When India became independent in 1947, the state was merged with Ahmedabad district of Bombay State and later Gujarat state. Ranpur had become a Taluka of Botad district established on 15 August 2013.

==Demographics==
According to Census 2011, it has population of 16,944.

==Structures and inscriptions==
Azam Khan's castle to the south of the village at the meeting of the Bhadar and the Goma, looks from the outside not unlike one of the old south of Scotland towers. The walls, three to four feet thick of stone and cement as hard as stone, enclosing a large area, rise on the north fifty feet above the riverbed.
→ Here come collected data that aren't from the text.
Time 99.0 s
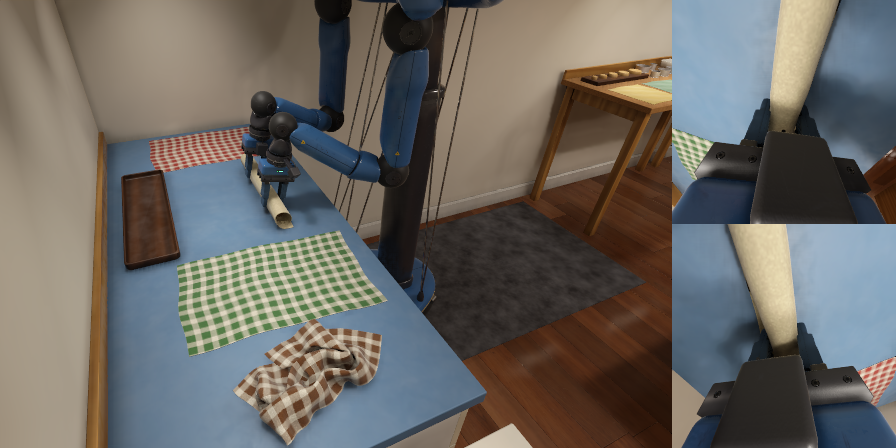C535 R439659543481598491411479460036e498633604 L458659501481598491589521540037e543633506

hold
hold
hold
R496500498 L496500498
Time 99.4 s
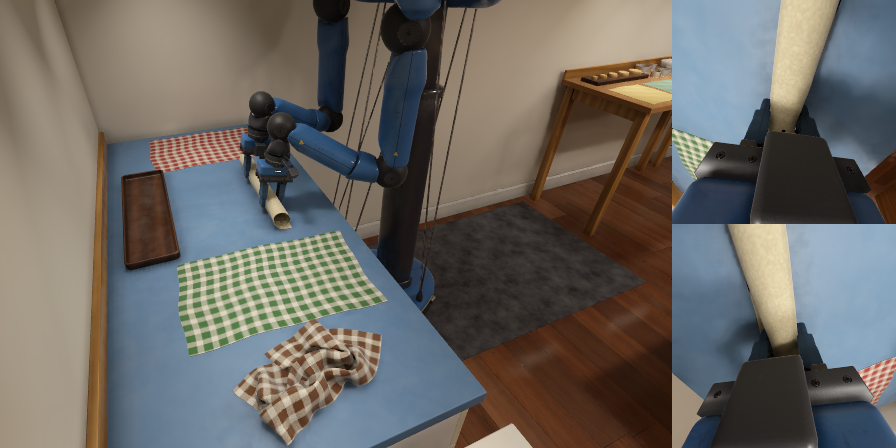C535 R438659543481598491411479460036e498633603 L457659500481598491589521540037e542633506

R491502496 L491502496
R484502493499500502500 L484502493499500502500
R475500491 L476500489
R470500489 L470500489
The lower walls are in good order, but in many places the massive towers and overhanging battlements are in ruins. The east gate opens into a courtyard eighty feet long and 277 broad. Within this is a second courtyard 277 feet long by 230 wide.

In its inner wall is a handsome gateway over which was a marble slab with these words in Persian: He is the Creator and the Allknowing. The great Lord A'zam Khan, the Lord of his time, one, the like of whom was never given birth to by a bride of this world, the fearless lion, the bravest of the brave, and the lord of the earth, the Khan of high rank, may his life be long, asked me to find out the date of this castle, from which be ever kept off the power of the evil eye. Plunging into the ocean of thought I marked with the seal of my heart: Aazam-ul- bildd, Greatest of Cities. These words represent 1048 H, that is AD 1640.
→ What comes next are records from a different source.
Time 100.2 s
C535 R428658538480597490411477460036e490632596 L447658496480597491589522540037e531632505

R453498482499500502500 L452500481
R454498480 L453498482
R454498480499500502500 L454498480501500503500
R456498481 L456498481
Within the gateway is a mosque with a reservoir and the grave of a saint named Ragushah Pir. An inscription above the mosque's pulpit reads in Persian: "God is great. In the reign of the king, splendid as Jamshed, the just and the generous Shahab-ud-din Muhammad II, the lord of the time, Shah Jahan the valiant warrior, may the Almighty maintain his rule, in the month of Zil Haj in the year 1050 H. (AD 1642), the humble slave of the Almighty, A'zam Khan, during the term of his government of Gujarat, laid the foundation of this sacred mosque in this castle of Shahapur, and finished it that the servants of the True God may worship Him."

To the west of the mosque, is a strong roughly-built bath with a cellar and under-ground passage, and near the passage a shrine to Mahadev and to a Mata. On the wall of the fort, overhanging the river, was a marble slab with these words in Persian: God is great. A'zam Khan, while Viceroy of Gujarat, began to build this bath on the 1st of the month of Jamddil A'khar and completed it at the end of Muharram 1052 H. (AD 1644). Ye who see this place remember him kindly.
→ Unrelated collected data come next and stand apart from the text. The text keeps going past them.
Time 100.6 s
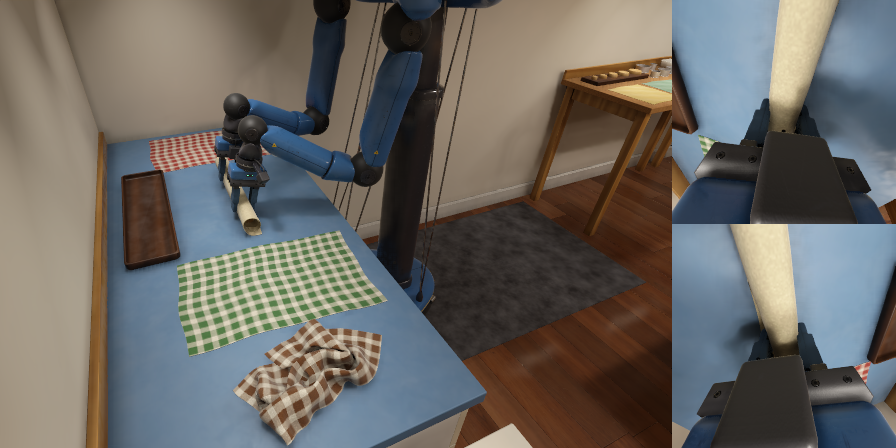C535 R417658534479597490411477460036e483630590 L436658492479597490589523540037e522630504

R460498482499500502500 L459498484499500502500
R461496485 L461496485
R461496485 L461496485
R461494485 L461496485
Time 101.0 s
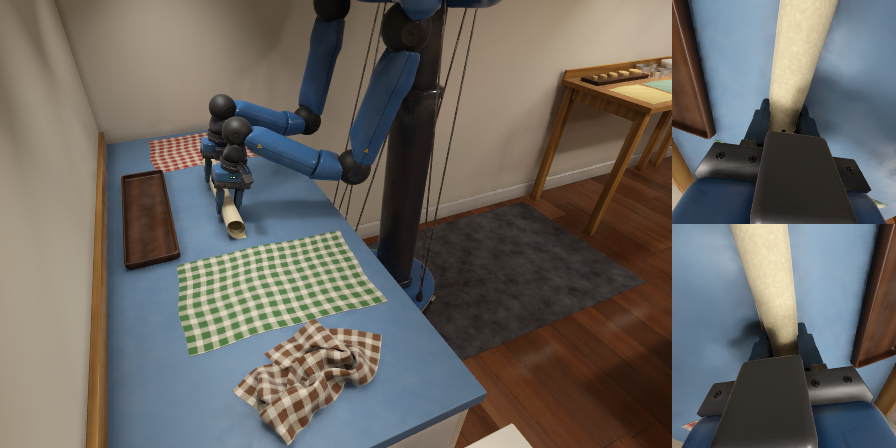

To the south of the bath is the Governor's house, afterwards used as an office. In front of it, stone-edgings still mark the shapes of flower-beds, and above the beds is a small terrace with round unpaved spaces for flowering shrubs. Close to the house, at the north-west corner of the fort, is a well, which, along stone channels, supplied water to the whole fort. On the bank of the river to the east of the village, is a well and the remains of a garden, also the work of A'zam Khan. On the well are these words in Persian: God is great. A'zam Khan the servant of God in the month of Shawwdl in the year 1051 H. (AD 1643) when Viceroy of Gujarat having built this well left it to the garden for a help to the people. A little beyond the well are some ruins said to mark the site of a Rajput or Muslim fort.

==Economy==
Major sources of income in the village include engineering industries, local business polishing and farming. Bearing industries are also historically associated with Ranpur.

==Education==
There is one Polytechnique, N.M. Gopani, which has more than 800 diploma students.